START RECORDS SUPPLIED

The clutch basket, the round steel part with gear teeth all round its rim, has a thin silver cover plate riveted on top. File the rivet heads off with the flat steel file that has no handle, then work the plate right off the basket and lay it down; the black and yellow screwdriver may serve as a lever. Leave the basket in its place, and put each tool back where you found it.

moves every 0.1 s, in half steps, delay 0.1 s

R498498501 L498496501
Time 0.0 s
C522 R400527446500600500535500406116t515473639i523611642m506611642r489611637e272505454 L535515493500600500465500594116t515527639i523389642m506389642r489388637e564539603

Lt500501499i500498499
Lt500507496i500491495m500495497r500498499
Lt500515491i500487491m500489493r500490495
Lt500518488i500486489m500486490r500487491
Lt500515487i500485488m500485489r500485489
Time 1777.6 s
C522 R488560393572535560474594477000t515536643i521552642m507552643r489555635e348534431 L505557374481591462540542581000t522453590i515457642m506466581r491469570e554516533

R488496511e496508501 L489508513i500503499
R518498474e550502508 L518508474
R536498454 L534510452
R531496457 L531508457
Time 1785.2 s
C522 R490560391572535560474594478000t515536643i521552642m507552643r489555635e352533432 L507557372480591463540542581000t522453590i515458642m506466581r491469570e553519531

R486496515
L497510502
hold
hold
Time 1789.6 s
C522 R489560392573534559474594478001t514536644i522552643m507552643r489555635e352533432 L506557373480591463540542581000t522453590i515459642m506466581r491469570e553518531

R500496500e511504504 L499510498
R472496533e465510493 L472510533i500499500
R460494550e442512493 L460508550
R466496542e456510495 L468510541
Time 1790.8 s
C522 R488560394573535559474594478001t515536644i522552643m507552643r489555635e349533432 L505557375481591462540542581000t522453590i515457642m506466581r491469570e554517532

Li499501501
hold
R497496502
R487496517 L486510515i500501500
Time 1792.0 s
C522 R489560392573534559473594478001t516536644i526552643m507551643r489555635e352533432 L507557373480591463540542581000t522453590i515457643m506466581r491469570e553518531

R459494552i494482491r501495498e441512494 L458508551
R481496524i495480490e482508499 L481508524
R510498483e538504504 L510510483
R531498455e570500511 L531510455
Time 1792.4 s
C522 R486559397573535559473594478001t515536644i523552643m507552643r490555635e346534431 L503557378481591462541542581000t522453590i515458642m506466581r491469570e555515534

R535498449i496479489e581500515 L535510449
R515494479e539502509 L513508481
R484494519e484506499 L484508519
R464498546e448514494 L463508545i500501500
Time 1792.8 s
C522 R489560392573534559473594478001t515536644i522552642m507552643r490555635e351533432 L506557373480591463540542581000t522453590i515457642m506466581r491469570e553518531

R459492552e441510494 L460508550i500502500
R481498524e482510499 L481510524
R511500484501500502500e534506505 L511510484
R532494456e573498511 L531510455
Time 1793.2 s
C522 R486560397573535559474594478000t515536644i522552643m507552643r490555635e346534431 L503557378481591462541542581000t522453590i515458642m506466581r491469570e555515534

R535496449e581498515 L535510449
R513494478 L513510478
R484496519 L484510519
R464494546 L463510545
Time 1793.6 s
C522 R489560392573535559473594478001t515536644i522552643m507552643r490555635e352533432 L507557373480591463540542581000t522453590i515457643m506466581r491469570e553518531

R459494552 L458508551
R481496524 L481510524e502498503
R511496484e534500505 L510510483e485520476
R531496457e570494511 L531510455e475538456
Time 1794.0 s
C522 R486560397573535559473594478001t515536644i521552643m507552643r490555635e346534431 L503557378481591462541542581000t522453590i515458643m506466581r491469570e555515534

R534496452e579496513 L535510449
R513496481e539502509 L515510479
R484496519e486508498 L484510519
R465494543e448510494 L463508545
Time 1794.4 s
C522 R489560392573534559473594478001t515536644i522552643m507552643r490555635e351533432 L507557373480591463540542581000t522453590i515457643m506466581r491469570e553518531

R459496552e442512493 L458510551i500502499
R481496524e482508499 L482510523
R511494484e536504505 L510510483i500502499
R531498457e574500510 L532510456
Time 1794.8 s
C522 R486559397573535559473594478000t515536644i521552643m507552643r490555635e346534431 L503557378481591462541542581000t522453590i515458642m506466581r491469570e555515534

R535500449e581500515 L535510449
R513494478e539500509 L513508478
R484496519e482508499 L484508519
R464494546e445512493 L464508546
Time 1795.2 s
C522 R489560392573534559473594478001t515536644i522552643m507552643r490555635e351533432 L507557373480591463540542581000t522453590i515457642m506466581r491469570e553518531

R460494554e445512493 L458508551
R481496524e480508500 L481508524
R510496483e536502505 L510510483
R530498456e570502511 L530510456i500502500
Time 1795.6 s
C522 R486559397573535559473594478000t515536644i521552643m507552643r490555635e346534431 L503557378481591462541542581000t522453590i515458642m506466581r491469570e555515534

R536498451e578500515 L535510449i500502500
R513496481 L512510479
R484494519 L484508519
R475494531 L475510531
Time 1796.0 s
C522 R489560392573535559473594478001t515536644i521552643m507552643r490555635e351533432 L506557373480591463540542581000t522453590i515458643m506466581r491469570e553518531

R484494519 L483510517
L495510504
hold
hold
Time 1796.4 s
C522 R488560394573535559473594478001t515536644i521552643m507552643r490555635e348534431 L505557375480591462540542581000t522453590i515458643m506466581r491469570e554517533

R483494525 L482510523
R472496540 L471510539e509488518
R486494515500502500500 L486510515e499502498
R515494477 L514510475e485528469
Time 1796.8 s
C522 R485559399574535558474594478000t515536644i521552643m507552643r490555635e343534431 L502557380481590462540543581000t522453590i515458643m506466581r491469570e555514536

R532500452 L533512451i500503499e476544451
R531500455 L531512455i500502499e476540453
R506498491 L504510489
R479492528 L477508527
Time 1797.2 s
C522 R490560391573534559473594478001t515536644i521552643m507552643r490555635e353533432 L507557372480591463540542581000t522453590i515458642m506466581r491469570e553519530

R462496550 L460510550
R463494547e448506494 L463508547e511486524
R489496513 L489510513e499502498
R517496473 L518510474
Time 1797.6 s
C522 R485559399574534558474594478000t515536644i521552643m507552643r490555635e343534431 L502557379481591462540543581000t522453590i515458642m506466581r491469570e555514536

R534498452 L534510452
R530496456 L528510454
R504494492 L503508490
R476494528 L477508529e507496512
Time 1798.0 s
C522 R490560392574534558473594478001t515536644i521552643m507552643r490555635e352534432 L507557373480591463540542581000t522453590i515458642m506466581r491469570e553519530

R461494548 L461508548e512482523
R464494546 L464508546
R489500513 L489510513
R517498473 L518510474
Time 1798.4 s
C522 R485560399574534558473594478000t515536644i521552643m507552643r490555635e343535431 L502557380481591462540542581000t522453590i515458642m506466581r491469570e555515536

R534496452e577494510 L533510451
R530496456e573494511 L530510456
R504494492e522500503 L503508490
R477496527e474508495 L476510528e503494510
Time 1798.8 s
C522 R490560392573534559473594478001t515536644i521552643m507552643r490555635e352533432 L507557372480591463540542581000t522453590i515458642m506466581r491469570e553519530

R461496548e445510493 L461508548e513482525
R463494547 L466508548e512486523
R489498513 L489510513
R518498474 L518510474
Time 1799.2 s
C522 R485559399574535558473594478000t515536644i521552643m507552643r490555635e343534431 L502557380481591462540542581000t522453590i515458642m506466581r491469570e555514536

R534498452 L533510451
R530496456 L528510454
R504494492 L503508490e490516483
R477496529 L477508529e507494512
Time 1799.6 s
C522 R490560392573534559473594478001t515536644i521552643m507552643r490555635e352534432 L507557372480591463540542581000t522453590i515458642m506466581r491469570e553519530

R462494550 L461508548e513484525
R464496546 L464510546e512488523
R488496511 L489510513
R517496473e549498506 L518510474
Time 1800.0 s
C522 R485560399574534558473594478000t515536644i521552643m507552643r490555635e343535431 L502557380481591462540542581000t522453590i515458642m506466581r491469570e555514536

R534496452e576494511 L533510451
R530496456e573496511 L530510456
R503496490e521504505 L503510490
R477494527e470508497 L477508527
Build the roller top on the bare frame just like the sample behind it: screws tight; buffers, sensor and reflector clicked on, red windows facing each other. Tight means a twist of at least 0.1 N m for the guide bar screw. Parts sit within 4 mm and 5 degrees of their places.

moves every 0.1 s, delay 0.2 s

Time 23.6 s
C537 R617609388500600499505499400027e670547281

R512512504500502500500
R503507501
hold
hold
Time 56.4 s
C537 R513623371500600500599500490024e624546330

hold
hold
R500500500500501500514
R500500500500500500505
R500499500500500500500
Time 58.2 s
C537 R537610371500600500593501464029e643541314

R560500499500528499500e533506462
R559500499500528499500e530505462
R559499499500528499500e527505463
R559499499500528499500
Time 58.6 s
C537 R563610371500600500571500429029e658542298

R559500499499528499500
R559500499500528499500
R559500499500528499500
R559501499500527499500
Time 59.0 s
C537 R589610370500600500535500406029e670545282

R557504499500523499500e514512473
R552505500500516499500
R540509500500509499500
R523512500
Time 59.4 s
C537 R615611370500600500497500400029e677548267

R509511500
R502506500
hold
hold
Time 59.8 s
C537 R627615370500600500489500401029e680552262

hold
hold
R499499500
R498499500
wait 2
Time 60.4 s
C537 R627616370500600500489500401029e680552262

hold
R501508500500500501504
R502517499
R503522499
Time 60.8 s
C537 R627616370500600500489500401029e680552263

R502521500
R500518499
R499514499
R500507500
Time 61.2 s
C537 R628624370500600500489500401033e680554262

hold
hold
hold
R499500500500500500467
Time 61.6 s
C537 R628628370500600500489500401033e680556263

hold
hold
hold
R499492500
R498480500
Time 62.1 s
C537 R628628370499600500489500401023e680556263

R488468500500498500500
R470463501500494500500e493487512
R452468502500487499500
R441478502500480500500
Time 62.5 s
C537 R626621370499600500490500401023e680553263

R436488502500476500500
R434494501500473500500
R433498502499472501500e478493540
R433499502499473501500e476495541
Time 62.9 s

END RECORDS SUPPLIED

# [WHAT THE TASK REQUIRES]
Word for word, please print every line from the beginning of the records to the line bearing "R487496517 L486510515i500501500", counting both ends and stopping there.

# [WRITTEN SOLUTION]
The clutch basket, the round steel part with gear teeth all round its rim, has a thin silver cover plate riveted on top. File the rivet heads off with the flat steel file that has no handle, then work the plate right off the basket and lay it down; the black and yellow screwdriver may serve as a lever. Leave the basket in its place, and put each tool back where you found it.

moves every 0.1 s, in half steps, delay 0.1 s

R498498501 L498496501
Time 0.0 s
C522 R400527446500600500535500406116t515473639i523611642m506611642r489611637e272505454 L535515493500600500465500594116t515527639i523389642m506389642r489388637e564539603

Lt500501499i500498499
Lt500507496i500491495m500495497r500498499
Lt500515491i500487491m500489493r500490495
Lt500518488i500486489m500486490r500487491
Lt500515487i500485488m500485489r500485489
Time 1777.6 s
C522 R488560393572535560474594477000t515536643i521552642m507552643r489555635e348534431 L505557374481591462540542581000t522453590i515457642m506466581r491469570e554516533

R488496511e496508501 L489508513i500503499
R518498474e550502508 L518508474
R536498454 L534510452
R531496457 L531508457
Time 1785.2 s
C522 R490560391572535560474594478000t515536643i521552642m507552643r489555635e352533432 L507557372480591463540542581000t522453590i515458642m506466581r491469570e553519531

R486496515
L497510502
hold
hold
Time 1789.6 s
C522 R489560392573534559474594478001t514536644i522552643m507552643r489555635e352533432 L506557373480591463540542581000t522453590i515459642m506466581r491469570e553518531

R500496500e511504504 L499510498
R472496533e465510493 L472510533i500499500
R460494550e442512493 L460508550
R466496542e456510495 L468510541
Time 1790.8 s
C522 R488560394573535559474594478001t515536644i522552643m507552643r489555635e349533432 L505557375481591462540542581000t522453590i515457642m506466581r491469570e554517532

Li499501501
hold
R497496502
R487496517 L486510515i500501500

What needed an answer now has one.